Hello,
I am plotting large timeseries (20 traces of 8760 data points each) with px.area
and it takes around 3s to generate the figure (with px.area).
I found a way to speed up significantly (x5/x6) the generation of the figure by using the following ptimisation:
- generate the figure with only the first row of data so that we end up with a figure with the traces, legend, etc properly defined
- loop through the traces and change x,y with the index, col of the original dataframe
It gives the following decorator you can use to decorate any function generating a figure based on a dataframe as first argument
def two_step_plotting(f):
# get name of first argument of function f (expected a dataframe)

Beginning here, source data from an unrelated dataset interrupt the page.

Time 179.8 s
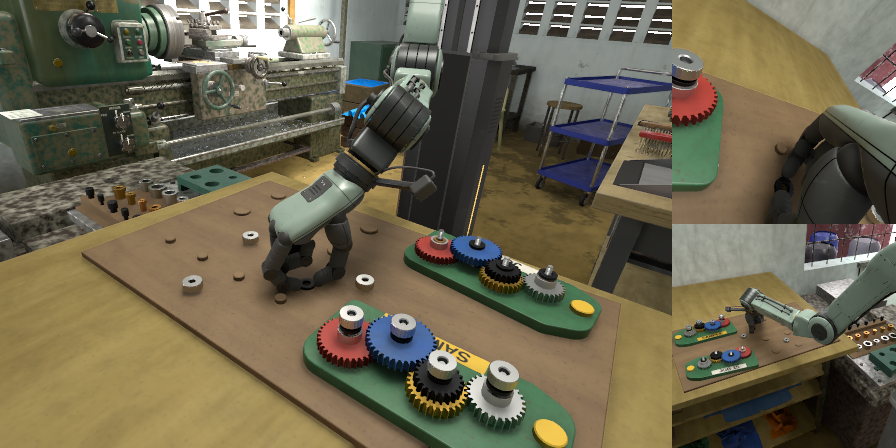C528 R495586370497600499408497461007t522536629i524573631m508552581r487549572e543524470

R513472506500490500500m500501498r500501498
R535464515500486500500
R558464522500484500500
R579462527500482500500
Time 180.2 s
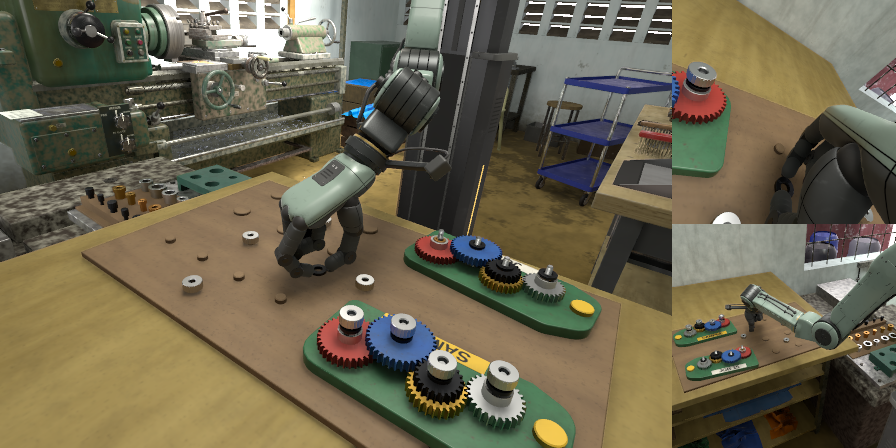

df_arg_name = next(iter(inspect.signature(f).parameters))
@wraps(f)
def wrapper(*args, **kwargs):
# get the dataframe argument
if args:
df, *args = args
else:
df = kwargs.pop(df_arg_name)
# generate the figure with the first row of df
kwargs[df_arg_name] = df.iloc[:1]
fig = f(*args, **kwargs)
# inject in data traces the full dataframe
traces = {trace["name"]: trace for trace in fig["data"]}
x = df.index
for col, y in df.items():
trace = traces[str(col)]
trace["x"] = x
trace["y"] = y
return fig
return wrapper
# to speedup the function my_figure_generator_function, just use the decorator
@two_step_plotting
def my_figure_generator_function(df, ...):
...
return fig
If you do have the same performance issue as me, would this work for you ?
For the plotly team, could plotly natively be as performant (to avoid needing such decorator ? or is there some intrisic complexities that make this not possible ?